Bill backers told the committee that supported decision-making, which the Mass. Developmental Disabilities Council describes as "an alternative to guardianship that allows an individual to make decisions about his or her own life with a team of chosen supporters," does not take guardianship off the table as an option.

Barbara L'Italien, the former state senator who is now executive director at the Disability Law Center, told the committee about conversations she had with former Rep. Tom Sannicandro, a lawyer who specializes in estate planning for families with children with special needs, around the time that her son with autism was turning 18 years old. She said she thought her son would benefit from some guidance, but that guardianship "felt so heavy-handed, so over the top, and so unnecessary for my son."

"For my son, having the opportunity to weigh in on issues around his health, his finances, his housing, his employment, his social relationships is critically important and central to his sense of wellbeing. And so the thought that that would be taken away, in part or in whole, just did not make sense. So we did not seek guardianship," L'Italien said. "However, we are -- my husband and I are -- part of my son's life every single day and try to help him. But he leads the way, and that's the way it needs to be.

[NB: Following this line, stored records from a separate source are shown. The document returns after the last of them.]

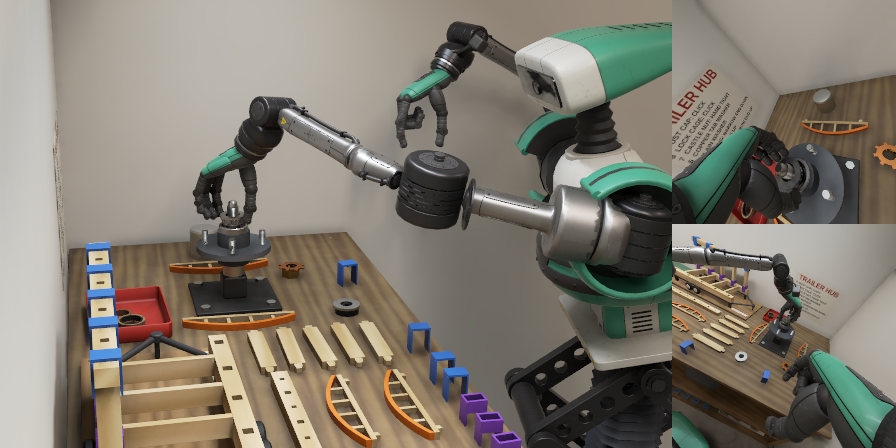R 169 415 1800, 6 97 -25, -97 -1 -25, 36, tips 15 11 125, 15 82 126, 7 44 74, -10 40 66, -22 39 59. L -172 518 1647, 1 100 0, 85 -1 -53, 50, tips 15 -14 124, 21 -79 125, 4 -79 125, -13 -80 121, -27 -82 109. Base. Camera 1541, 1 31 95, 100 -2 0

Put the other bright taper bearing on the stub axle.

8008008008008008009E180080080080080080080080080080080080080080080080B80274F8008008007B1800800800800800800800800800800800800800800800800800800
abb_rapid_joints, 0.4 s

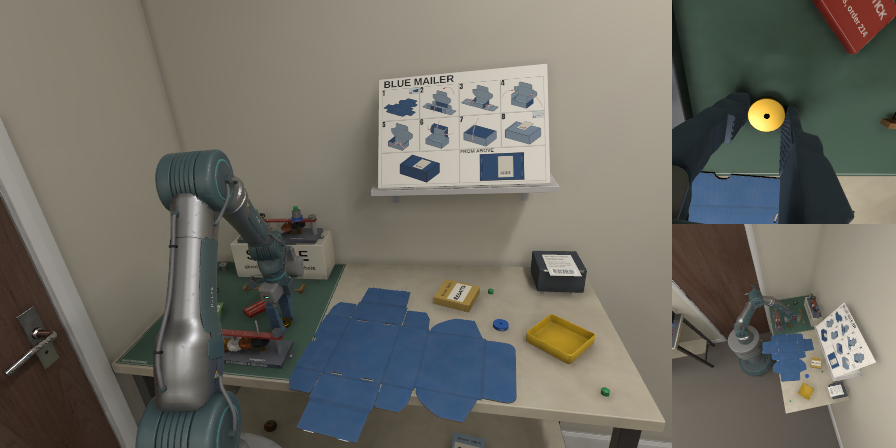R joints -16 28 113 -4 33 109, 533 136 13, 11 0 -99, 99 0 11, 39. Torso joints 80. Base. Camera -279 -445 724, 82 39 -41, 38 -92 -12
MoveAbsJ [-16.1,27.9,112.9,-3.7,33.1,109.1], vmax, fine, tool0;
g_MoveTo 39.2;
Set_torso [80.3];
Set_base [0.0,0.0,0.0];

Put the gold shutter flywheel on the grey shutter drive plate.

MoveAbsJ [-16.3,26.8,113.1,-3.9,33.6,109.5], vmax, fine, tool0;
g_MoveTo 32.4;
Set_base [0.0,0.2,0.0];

And so I really believe that we have a gaping hole here in Massachusetts, having an all-or-nothing approach to supporting and assisting folks."

While some of the people who testified gave examples of having a parent act as a decision-making supporter, supporters do not have to be relatives and a person can have a team of supporters who each advise on a particular subset of issues.

Massachusetts Advocates for Children Executive Director Anna Krieger told the committee that the bill will do a few important things: it will make supported decision-making more accessible by requiring schools and courts to mention it as an alternative when discussing guardianship, it will clearly define the roles of a supporter, and it will establish rules for what must be included in a supported decision-making agreement.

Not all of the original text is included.